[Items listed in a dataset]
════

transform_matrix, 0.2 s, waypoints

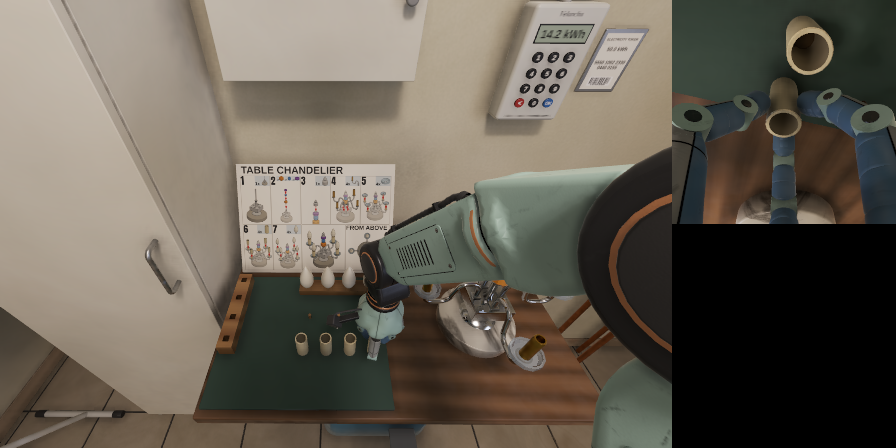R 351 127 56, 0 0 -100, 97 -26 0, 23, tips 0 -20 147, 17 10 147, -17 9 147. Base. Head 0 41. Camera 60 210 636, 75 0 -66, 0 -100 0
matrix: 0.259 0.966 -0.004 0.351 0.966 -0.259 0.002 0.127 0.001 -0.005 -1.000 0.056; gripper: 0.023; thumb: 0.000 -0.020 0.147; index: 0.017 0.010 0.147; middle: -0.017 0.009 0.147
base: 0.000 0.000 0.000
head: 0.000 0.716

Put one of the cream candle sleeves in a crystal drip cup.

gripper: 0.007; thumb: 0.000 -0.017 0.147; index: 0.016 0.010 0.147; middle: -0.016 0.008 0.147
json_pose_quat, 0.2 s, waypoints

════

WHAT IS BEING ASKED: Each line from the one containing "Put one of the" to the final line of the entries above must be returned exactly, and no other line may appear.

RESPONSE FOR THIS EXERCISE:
Put one of the cream candle sleeves in a crystal drip cup.

gripper: 0.007; thumb: 0.000 -0.017 0.147; index: 0.016 0.010 0.147; middle: -0.016 0.008 0.147
json_pose_quat, 0.2 s, waypoints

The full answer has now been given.